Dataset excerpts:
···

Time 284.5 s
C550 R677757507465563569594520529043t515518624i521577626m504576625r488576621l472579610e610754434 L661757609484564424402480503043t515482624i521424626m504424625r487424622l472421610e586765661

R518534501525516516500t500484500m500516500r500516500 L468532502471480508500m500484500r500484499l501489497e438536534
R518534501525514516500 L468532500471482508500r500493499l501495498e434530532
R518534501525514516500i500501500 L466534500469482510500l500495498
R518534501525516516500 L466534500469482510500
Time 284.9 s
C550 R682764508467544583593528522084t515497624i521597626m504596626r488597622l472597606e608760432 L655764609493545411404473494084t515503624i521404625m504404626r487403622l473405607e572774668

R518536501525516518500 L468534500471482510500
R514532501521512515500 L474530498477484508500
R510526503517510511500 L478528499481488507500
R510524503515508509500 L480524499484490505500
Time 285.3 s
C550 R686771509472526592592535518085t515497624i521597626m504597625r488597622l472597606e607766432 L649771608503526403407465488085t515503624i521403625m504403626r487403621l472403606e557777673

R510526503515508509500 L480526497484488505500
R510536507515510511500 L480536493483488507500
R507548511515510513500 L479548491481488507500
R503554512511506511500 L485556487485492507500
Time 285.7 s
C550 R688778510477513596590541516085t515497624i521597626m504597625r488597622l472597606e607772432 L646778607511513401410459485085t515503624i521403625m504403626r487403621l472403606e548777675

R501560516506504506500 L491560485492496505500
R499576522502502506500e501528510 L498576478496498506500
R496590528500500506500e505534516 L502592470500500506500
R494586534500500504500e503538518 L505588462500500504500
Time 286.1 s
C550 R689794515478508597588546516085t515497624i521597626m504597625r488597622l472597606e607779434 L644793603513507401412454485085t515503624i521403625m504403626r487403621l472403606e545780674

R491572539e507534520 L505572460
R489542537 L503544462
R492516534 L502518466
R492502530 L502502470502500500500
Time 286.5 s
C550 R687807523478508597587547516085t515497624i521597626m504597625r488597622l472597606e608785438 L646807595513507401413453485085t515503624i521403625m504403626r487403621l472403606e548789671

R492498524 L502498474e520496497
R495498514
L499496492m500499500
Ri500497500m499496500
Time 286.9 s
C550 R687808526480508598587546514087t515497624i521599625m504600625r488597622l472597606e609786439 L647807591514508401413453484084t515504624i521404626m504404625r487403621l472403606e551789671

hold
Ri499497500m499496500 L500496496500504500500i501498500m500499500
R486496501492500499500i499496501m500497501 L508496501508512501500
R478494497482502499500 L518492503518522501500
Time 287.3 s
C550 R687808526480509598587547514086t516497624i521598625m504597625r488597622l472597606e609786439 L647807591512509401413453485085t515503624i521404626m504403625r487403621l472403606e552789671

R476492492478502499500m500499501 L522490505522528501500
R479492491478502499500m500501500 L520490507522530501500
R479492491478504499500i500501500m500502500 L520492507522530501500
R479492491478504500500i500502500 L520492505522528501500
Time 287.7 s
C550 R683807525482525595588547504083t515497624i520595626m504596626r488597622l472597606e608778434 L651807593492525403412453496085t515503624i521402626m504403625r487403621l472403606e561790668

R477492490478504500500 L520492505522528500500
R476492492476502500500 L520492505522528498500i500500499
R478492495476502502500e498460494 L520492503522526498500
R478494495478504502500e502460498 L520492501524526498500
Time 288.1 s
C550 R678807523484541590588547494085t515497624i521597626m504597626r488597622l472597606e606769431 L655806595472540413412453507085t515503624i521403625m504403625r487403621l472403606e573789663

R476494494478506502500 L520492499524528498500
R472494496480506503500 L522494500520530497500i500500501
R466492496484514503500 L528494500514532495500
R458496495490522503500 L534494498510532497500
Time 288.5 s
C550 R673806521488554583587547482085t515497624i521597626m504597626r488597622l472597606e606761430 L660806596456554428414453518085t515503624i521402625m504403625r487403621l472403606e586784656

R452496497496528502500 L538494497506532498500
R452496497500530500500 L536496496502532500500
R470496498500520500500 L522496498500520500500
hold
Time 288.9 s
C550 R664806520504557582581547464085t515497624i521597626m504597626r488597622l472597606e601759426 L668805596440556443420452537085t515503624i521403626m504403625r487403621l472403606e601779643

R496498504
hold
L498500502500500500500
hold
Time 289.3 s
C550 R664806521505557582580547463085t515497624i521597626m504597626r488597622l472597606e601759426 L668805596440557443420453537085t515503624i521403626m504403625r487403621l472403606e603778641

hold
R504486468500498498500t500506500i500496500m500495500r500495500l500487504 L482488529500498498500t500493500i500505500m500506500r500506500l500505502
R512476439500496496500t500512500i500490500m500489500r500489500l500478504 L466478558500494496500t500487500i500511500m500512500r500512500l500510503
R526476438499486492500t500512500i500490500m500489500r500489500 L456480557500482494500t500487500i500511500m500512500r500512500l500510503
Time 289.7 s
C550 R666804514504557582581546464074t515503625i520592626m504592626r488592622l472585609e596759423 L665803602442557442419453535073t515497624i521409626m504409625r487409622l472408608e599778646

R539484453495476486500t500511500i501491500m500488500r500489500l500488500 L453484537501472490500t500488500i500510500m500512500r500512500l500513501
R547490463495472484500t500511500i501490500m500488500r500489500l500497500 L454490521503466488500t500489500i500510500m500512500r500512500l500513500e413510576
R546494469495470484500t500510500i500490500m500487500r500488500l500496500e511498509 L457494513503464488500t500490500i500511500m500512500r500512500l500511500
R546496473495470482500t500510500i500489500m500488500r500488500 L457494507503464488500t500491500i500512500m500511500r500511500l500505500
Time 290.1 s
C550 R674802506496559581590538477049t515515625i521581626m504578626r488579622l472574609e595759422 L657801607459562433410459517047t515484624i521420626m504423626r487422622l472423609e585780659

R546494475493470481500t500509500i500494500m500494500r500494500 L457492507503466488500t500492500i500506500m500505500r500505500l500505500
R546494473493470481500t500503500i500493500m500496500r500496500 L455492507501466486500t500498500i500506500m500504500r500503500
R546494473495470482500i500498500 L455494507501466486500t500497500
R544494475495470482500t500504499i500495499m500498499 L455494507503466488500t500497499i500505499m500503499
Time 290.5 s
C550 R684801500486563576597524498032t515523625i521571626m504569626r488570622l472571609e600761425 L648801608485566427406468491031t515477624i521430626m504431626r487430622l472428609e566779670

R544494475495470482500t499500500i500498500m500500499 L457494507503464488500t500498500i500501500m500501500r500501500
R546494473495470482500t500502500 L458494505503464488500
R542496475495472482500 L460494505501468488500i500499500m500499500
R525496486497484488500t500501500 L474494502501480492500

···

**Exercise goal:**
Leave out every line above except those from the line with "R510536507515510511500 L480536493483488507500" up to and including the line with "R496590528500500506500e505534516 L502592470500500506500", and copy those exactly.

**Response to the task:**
R510536507515510511500 L480536493483488507500
R507548511515510513500 L479548491481488507500
R503554512511506511500 L485556487485492507500
Time 285.7 s
C550 R688778510477513596590541516085t515497624i521597626m504597625r488597622l472597606e607772432 L646778607511513401410459485085t515503624i521403625m504403626r487403621l472403606e548777675

R501560516506504506500 L491560485492496505500
R499576522502502506500e501528510 L498576478496498506500
R496590528500500506500e505534516 L502592470500500506500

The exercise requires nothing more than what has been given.